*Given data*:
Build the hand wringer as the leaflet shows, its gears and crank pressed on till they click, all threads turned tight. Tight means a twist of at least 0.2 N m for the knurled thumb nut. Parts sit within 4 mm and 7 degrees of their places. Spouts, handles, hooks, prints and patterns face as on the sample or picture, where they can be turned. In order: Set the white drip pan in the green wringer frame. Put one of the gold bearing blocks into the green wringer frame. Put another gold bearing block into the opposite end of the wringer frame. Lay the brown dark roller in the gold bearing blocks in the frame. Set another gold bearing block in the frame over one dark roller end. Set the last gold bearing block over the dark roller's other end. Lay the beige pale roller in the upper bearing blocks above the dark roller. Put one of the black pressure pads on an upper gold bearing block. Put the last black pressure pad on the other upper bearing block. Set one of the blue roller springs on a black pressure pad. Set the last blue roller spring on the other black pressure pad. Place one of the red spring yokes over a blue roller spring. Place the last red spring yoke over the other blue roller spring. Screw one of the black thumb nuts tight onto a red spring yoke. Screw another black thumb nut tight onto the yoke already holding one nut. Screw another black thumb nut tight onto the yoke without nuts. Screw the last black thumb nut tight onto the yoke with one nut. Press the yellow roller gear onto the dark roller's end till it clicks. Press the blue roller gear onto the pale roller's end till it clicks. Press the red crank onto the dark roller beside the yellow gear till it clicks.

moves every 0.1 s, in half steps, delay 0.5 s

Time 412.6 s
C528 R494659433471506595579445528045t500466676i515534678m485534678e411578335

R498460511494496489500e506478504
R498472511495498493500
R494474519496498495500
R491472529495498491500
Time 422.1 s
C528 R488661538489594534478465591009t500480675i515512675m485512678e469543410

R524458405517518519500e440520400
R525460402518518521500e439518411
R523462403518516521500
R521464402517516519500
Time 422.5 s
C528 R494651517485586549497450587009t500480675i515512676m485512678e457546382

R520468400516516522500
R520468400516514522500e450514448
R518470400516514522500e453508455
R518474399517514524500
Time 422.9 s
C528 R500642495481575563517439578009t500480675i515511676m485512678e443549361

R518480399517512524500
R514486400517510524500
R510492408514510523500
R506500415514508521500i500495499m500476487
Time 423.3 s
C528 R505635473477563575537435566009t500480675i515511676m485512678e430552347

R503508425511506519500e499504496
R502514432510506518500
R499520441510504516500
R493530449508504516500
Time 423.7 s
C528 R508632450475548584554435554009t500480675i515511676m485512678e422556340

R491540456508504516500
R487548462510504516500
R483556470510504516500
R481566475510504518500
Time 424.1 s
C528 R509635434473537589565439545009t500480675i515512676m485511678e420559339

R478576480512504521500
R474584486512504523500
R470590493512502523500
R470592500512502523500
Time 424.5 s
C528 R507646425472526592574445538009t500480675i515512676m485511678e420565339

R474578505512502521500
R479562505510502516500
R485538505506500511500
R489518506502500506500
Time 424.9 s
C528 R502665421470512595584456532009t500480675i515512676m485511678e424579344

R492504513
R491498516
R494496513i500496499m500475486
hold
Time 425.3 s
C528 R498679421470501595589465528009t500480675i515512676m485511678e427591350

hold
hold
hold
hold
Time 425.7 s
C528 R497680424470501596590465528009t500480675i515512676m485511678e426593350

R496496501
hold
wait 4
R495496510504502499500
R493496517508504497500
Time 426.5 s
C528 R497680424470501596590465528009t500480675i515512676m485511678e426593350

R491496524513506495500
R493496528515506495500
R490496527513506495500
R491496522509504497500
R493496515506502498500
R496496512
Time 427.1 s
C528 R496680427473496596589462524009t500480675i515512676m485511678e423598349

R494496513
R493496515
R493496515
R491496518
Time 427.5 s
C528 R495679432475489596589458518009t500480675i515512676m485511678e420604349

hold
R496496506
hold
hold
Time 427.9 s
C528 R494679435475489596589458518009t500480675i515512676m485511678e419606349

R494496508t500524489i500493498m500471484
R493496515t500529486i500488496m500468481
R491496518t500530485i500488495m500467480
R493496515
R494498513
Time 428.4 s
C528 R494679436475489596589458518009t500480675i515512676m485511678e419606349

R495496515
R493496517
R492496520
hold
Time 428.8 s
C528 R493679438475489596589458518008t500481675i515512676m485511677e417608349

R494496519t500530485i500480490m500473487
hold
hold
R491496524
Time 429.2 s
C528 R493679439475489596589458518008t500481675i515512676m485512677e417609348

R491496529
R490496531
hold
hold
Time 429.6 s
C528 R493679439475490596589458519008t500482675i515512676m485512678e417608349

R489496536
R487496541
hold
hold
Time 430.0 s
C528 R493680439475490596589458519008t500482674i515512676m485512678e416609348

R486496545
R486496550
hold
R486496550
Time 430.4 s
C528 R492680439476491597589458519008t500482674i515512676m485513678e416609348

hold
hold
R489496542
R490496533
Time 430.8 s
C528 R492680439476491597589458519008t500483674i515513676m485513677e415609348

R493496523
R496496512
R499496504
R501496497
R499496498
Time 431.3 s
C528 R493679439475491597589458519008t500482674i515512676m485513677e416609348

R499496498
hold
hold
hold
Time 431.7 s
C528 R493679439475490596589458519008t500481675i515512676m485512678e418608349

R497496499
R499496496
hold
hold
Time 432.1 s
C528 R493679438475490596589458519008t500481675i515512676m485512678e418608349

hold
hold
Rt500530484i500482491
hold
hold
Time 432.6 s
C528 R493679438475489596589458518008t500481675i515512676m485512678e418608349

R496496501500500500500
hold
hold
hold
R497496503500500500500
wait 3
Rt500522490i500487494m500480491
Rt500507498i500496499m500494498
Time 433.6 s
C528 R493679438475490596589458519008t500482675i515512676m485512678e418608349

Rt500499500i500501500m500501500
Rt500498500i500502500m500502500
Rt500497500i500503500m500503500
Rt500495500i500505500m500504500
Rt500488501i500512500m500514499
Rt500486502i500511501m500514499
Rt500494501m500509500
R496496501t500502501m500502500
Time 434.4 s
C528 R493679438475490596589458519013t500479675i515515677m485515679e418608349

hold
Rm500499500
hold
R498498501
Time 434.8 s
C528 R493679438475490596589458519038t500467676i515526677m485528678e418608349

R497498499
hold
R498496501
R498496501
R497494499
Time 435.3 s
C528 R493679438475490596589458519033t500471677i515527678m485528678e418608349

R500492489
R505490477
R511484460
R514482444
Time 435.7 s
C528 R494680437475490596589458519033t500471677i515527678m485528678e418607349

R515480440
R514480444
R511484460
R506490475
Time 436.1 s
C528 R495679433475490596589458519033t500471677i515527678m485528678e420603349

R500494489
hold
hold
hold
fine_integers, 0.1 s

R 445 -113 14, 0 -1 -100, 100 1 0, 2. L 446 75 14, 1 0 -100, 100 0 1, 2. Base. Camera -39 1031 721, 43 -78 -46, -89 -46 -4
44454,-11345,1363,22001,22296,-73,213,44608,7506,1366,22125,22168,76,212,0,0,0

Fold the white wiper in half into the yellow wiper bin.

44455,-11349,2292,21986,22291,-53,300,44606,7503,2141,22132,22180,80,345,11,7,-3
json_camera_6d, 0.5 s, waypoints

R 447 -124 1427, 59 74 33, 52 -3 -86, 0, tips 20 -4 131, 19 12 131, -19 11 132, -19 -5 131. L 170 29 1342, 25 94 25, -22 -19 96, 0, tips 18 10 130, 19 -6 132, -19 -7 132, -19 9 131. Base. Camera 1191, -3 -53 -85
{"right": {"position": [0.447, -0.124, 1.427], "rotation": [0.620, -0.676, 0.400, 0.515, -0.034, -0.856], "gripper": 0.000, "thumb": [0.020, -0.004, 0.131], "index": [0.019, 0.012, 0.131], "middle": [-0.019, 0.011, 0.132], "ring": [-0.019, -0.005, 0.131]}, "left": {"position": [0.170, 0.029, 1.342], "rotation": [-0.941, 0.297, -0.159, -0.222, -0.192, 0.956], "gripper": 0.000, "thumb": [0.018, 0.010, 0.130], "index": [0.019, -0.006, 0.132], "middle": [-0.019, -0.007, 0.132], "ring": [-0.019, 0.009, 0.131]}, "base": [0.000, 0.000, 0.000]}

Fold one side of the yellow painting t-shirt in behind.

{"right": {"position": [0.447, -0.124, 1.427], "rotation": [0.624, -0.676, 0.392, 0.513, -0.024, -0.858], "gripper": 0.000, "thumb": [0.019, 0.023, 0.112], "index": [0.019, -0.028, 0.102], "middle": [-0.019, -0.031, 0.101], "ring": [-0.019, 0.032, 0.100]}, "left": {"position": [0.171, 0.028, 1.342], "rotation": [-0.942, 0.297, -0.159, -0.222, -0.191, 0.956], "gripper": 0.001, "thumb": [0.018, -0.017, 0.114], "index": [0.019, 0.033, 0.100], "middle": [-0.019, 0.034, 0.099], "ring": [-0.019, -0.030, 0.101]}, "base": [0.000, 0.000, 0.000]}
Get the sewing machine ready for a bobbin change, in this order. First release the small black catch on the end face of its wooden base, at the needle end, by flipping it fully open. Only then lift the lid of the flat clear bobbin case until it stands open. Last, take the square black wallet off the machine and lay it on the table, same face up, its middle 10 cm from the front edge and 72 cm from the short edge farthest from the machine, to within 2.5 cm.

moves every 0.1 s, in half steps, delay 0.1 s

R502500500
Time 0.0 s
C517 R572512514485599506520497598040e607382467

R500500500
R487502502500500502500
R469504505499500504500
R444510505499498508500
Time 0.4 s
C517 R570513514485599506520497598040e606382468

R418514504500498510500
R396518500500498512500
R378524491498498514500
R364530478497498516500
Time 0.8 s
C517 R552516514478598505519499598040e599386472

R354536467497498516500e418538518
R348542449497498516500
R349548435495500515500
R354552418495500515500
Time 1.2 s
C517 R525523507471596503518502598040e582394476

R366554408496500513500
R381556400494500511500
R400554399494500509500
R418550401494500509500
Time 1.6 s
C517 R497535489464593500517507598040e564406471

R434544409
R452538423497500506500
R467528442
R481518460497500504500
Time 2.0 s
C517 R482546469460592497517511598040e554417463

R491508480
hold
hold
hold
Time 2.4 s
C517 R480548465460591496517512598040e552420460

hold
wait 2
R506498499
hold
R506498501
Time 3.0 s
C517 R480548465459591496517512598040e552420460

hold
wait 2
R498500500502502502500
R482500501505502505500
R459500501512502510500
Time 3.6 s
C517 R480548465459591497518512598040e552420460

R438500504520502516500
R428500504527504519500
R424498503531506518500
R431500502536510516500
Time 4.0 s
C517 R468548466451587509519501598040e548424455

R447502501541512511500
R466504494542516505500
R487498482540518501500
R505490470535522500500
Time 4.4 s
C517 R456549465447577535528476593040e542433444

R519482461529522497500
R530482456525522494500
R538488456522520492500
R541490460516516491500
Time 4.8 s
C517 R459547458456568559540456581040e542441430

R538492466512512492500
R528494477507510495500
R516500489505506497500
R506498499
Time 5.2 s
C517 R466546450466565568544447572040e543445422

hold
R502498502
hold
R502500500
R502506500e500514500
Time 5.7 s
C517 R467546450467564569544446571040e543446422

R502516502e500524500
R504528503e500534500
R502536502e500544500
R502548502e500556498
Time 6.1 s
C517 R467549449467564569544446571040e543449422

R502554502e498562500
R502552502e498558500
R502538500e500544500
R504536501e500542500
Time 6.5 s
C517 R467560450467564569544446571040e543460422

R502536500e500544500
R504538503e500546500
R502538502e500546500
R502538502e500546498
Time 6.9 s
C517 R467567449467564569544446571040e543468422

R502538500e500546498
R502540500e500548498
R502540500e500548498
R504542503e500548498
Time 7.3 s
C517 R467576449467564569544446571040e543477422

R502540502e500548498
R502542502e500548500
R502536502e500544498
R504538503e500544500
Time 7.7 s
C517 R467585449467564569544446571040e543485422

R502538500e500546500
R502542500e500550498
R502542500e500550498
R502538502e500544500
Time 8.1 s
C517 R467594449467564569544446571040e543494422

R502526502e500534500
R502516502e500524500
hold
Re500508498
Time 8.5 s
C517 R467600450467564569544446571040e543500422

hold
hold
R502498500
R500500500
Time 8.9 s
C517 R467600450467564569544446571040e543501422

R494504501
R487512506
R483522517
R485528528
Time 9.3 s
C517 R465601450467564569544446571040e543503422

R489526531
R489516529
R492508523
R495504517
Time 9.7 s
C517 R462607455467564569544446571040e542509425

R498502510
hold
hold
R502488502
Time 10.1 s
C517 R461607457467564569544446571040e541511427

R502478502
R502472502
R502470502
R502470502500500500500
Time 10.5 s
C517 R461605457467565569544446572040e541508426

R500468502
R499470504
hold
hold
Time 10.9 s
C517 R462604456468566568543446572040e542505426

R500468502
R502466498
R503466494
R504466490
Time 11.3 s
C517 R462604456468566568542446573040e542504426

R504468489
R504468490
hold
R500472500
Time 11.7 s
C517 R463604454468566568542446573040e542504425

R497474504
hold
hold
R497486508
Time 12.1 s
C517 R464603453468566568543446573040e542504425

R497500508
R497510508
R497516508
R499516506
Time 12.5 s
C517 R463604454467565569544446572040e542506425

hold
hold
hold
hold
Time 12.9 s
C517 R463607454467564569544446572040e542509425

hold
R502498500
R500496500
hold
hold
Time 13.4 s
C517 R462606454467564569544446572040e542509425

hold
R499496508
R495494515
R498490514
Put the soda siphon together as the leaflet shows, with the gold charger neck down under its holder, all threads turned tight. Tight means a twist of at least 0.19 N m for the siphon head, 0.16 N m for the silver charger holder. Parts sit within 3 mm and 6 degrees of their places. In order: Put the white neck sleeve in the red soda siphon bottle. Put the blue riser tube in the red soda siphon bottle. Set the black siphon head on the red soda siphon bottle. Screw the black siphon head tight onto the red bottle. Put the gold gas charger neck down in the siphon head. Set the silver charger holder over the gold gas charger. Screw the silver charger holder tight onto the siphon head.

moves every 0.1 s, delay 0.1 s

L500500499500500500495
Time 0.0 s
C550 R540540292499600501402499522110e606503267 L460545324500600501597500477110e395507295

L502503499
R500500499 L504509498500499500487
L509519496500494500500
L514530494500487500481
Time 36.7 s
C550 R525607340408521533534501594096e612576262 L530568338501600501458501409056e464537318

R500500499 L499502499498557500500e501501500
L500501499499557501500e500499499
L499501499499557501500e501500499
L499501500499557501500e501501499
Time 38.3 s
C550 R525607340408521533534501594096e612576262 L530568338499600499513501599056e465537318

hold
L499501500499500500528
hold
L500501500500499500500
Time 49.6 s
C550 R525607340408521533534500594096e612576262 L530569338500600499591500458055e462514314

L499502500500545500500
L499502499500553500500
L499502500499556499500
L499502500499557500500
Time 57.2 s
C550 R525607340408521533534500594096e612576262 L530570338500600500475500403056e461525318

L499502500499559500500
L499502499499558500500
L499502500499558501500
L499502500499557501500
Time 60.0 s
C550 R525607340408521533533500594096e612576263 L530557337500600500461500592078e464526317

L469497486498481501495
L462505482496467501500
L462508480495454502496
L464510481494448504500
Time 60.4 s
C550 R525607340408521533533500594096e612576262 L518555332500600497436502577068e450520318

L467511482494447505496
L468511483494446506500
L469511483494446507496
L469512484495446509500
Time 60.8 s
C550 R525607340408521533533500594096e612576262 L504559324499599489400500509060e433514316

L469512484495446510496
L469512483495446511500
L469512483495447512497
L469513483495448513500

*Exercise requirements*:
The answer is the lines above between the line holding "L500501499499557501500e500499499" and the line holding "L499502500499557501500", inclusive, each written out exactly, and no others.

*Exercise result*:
L500501499499557501500e500499499
L499501499499557501500e501500499
L499501500499557501500e501501499
Time 38.3 s
C550 R525607340408521533534501594096e612576262 L530568338499600499513501599056e465537318

hold
L499501500499500500528
hold
L500501500500499500500
Time 49.6 s
C550 R525607340408521533534500594096e612576262 L530569338500600499591500458055e462514314

L499502500500545500500
L499502499500553500500
L499502500499556499500
L499502500499557500500
Time 57.2 s
C550 R525607340408521533534500594096e612576262 L530570338500600500475500403056e461525318

L499502500499559500500
L499502499499558500500
L499502500499558501500
L499502500499557501500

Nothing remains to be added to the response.